X,y = shap.datasets.iris()
X_train, X_test, y_train, y_test = train_test_split(X, y, test_size=0.3)

model = xgboost.train(params={"learning_rate": 0.01}, 
                      dtrain=xgboost.DMatrix(X_train, label=y_train), 
                      num_boost_round =100)

A SHAP plot using the entire test set, is straight forward. For a force_plot for instance:

explainer = shap.TreeExplainer(model)
shap_values = explainer.shap_values(X_test)

shap.initjs()
shap.force_plot(explainer.expected_value, shap_values, X_test)

enter image description here

Now, if we want to do the same with the missclassified samples, we need to look at the output probabilities. Since the iris dataset has several classes, let's say we want to visuallize the force_plot for those samples that should've been classified as 2, but we instead have an output value bellow 1.7:

y_pred = model.predict(xgboost.DMatrix(X_test))
m = (y_pred <= 1.7) & (y_test == 2)

Now we lets use the mask to perform boolean indexing on the X_test set, and update the shap_values:

shap.initjs()
c= explainer.shap_values(X_test[m])
shap.force_plot(explainer.expected_value, shap_values, X_test[m])
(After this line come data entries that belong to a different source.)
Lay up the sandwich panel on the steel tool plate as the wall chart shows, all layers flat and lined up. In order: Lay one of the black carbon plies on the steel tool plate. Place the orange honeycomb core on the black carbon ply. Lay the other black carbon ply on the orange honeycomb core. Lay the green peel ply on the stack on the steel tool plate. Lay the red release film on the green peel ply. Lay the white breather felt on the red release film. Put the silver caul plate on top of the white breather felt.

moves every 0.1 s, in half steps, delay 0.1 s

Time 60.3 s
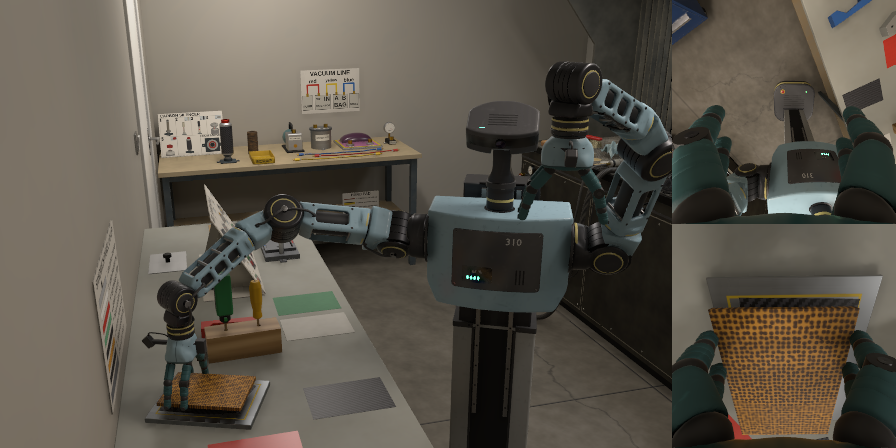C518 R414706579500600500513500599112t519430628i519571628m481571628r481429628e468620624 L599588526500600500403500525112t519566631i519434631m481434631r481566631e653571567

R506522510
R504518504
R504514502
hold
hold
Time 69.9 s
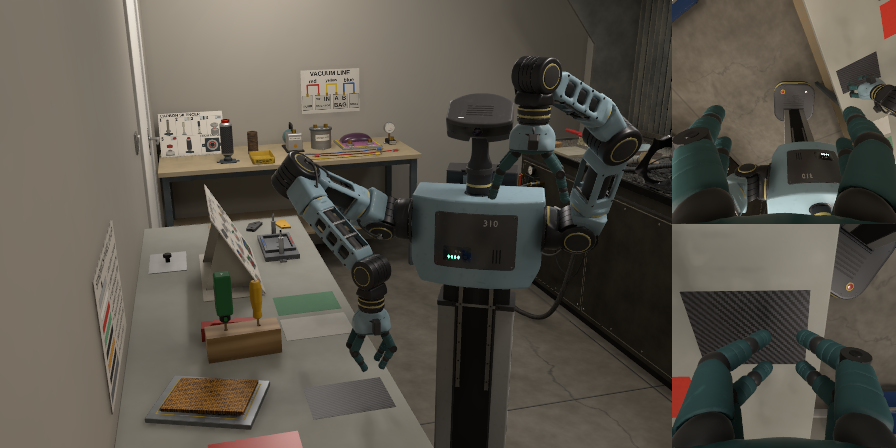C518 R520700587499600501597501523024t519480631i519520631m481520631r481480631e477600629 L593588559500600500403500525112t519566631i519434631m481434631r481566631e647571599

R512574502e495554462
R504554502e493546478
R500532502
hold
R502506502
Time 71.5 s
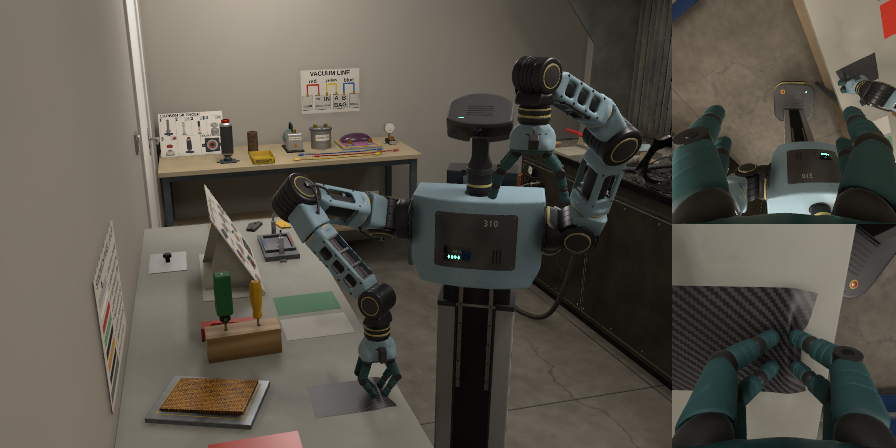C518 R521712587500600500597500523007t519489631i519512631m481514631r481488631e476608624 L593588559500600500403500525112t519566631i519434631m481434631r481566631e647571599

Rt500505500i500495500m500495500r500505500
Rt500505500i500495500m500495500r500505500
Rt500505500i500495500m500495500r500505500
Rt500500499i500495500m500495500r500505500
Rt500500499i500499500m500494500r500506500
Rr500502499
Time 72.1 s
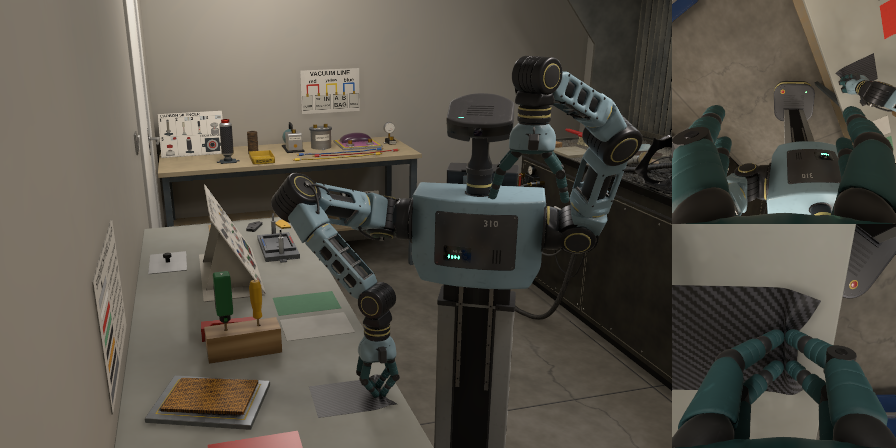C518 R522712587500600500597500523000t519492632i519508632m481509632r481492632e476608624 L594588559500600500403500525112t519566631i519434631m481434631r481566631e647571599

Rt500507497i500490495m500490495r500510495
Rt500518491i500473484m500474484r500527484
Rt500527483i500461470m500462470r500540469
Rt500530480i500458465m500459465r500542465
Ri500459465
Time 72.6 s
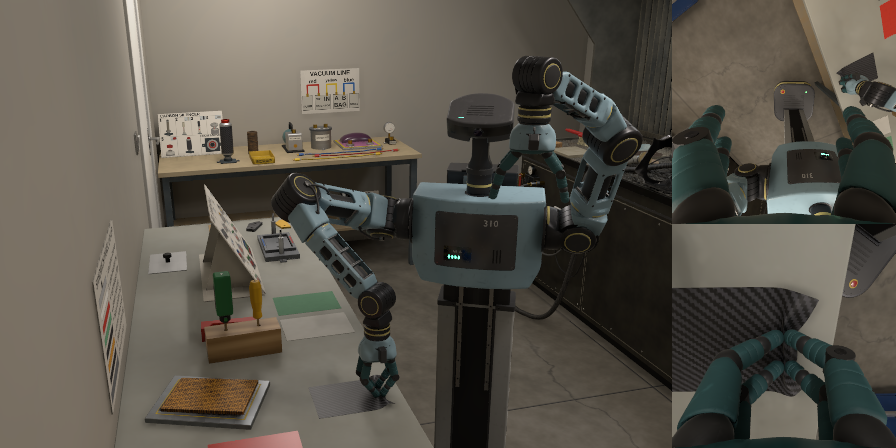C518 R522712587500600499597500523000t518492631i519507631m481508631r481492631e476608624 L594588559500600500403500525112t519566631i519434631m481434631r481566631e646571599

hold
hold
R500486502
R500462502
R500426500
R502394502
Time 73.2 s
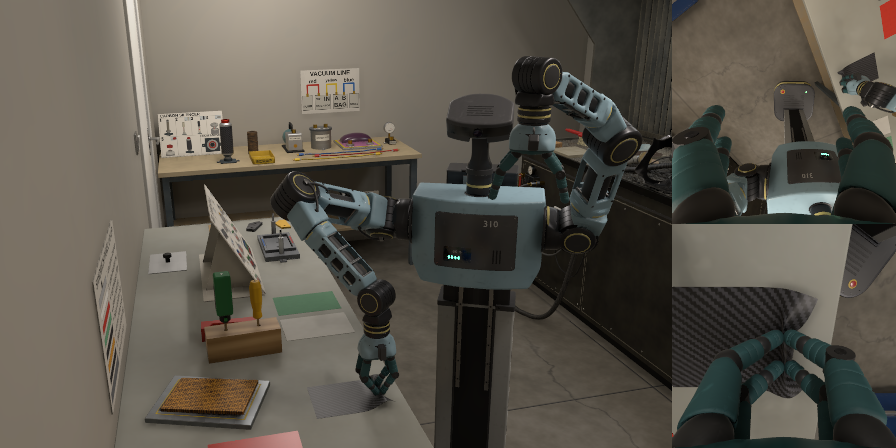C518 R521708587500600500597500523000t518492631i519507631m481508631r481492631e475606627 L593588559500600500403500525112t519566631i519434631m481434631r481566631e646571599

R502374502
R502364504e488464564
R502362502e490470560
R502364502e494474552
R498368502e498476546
enter image description here

This is telling us that it is the petal length and width that are mostly pushing the regression to a higher value. Hence they presumably are the variables that are playing a major part in the misclassification.

Similarly, for a decision_plot:

shap.decision_plot(explainer.expected_value, shap_values, 
                   X_test[m], feature_order='hclust', 
                   return_objects=True)

enter image description here

1
igrinis On

Since I don't have your dataset, I can't check the code, but here some thoughts that may show you the direction.
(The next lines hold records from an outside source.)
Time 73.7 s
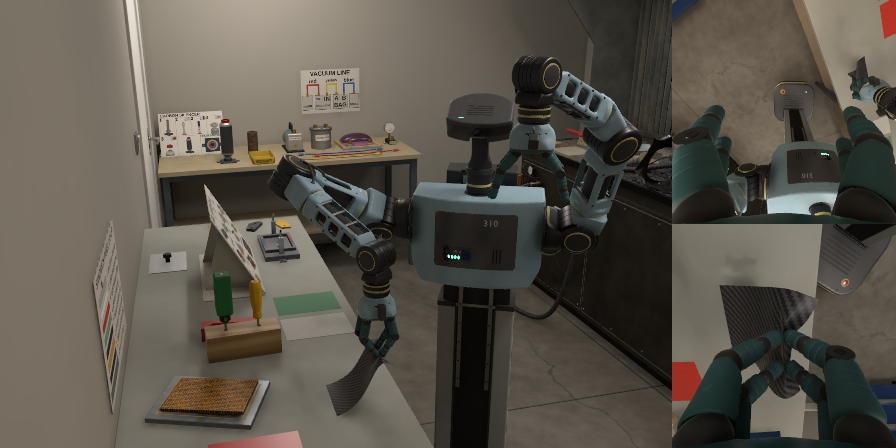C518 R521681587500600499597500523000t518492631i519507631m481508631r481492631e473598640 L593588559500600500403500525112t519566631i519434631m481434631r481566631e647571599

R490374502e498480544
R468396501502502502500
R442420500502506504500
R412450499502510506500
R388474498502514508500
It seem that you do not train you regressor. It should be line like

xgbr = xgboost.XGBRegressor()
xgbr.train(X, Y)

Now you can use xgbr.predict(X) ;)

You also need to train explainer:

explainer = shap.TreeExplainer(xgbr)
with warnings.catch_warnings():
     warnings.simplefilter("ignore")
     sh = explainer.shap_values(X)

And now you can select values:

misclassified = (y_pred <= 0.7) & (Y == 1)
shap.decision_plot(expected_value, sh, features_display, link='logit', highlight=misclassified)

Before you use shap I suggest you check how good your regressor fits your data. So for this I suggest you take part of the data for test without using it in training. Then you can evaluate goodness of fit by calculating and comparing the MSE on test and training sets. The larger the difference, the worse your predictor performs.